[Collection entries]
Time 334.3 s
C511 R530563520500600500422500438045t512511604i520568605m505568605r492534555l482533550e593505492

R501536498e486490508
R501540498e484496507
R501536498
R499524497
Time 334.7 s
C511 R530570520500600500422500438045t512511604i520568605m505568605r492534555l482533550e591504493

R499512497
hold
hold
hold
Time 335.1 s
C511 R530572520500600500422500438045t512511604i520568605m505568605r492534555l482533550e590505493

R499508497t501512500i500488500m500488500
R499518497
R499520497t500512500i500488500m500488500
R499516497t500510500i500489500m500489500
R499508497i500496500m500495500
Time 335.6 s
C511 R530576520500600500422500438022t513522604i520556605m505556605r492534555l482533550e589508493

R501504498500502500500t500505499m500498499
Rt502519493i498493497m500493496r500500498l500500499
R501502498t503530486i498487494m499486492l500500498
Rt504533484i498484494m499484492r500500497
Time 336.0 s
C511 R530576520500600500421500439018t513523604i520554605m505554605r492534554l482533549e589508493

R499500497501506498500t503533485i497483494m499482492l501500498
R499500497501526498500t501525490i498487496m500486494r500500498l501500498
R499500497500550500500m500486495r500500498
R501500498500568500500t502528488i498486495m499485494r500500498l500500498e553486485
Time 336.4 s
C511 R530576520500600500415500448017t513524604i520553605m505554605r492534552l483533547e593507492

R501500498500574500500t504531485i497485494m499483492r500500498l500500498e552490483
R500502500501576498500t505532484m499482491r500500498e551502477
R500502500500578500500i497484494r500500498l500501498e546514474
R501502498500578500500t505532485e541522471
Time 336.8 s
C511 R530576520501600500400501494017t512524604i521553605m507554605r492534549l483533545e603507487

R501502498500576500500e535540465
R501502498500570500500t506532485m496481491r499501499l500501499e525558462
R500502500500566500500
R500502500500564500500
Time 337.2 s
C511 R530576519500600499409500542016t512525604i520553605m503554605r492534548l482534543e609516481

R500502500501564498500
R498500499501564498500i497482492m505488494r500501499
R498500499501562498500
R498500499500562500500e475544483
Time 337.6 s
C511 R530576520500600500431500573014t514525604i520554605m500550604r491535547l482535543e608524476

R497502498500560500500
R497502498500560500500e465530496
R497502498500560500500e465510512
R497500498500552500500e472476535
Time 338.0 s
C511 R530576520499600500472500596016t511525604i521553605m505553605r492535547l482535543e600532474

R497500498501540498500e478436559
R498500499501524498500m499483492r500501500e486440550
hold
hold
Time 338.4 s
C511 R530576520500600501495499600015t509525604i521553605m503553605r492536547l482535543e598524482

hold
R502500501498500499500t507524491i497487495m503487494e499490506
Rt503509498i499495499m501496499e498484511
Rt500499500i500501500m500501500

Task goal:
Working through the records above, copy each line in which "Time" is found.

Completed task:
Time 334.3 s
Time 334.7 s
Time 335.1 s
Time 335.6 s
Time 336.0 s
Time 336.4 s
Time 336.8 s
Time 337.2 s
Time 337.6 s
Time 338.0 s
Time 338.4 s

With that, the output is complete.